So, I’m sure I’m neglecting a lot of stuff, but if you had a moon of, say, a Jovian planet, and this moon contains saltwater oceans or some such conducting material encompassing (or within) most of it, and the magnetic field of the planet is not aligned with its axis, so it’s all wobbly, you would have a magnetic field induced in the moon.
That’s what happens in Europa. It’s awesome, but my point is, suppose the moon was set up such that it had both active volcanism (caused, presumably, by tidal forces from the planet on the moon) and this global saltwater ocean (or some similar conducting material) existing concurrently, you would have magma and/or lava cooling within a time-varying magnetic field.

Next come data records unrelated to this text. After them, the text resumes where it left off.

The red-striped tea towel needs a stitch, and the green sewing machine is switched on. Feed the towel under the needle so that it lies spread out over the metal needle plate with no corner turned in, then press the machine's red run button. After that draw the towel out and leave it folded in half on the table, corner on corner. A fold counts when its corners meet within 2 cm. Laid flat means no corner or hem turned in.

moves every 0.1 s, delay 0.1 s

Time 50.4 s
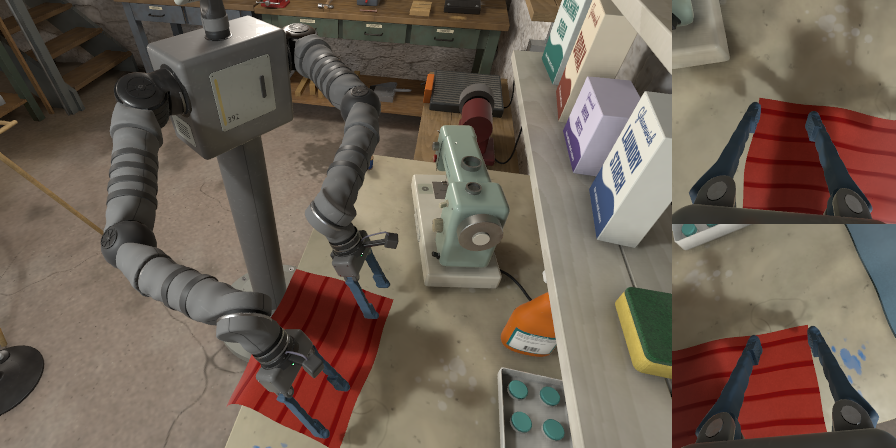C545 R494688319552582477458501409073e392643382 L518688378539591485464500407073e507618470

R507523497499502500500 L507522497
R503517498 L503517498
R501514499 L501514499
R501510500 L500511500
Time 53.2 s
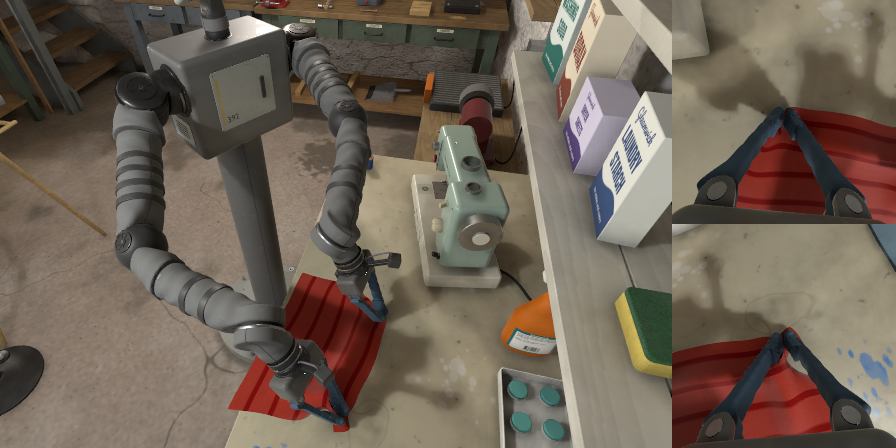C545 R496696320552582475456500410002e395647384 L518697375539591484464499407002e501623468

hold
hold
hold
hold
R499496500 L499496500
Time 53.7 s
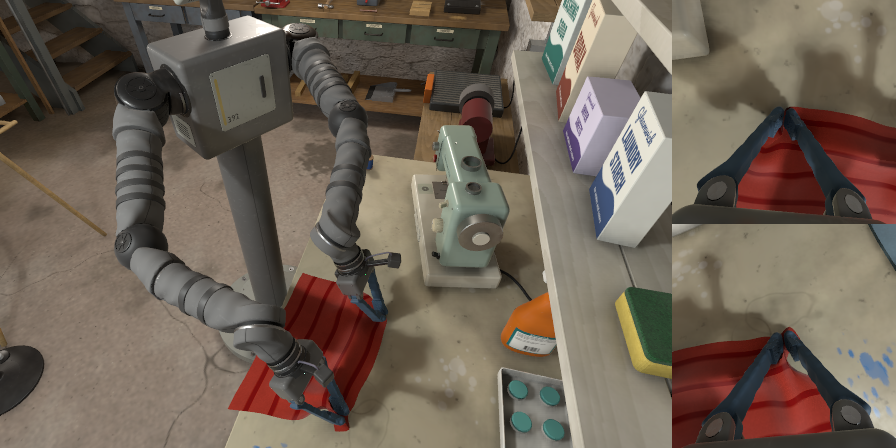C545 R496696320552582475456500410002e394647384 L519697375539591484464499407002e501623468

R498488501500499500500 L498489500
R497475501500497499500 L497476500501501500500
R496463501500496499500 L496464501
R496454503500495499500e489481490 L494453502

This would be a phenomenal thing to observe, due to the wealth of information it could yield (assuming, of course, that the setup is actually possible); I’ll look at the case of lava cooling rapidly at the surface:
Here on Earth, basalt “freezes in” the magnetic field at the time it cools, so looking at records of basaltic flows can tell you about the latitude at which the basalt erupted/cooled (given by the inclination of the magnetic field in the samples, since this inclination will be different at different latitudes), and the magnetic field strength/polarity at the time it cooled.
With a time-varying magnetic field, with a period of hours (in the case of Europa, I think it’s around 10 or 11 hours - the rotation of Jupiter), you wouldn’t have this same, long-term record (unless the moon also has its own geodynamo, in addition to the induced field), but you would have a short-term record of the magnetic field at the time period in which the lava cooled, and this would allow geologists to determine the order and rate at which the lava cooled (this is for places where it cools real fast - it would start to become more complicated the slower the lava cools, methinks).
And you could look at the history of the moon’s induced field by looking at older extrusive igneous rocks. If there was a point at which there was no induced field, you’d be able to estimate it based on ancient lava floe samples. This could in turn tell you stuff about the history of the moon’s saltwater oceans (assuming that’s your conductor).
Also you can gain some very specific knowledge of the geological history of a region by looking at magnetic field that was frozen in, if you were able to find a way around the problems posed by having a magnetic field that varies over such short time periods.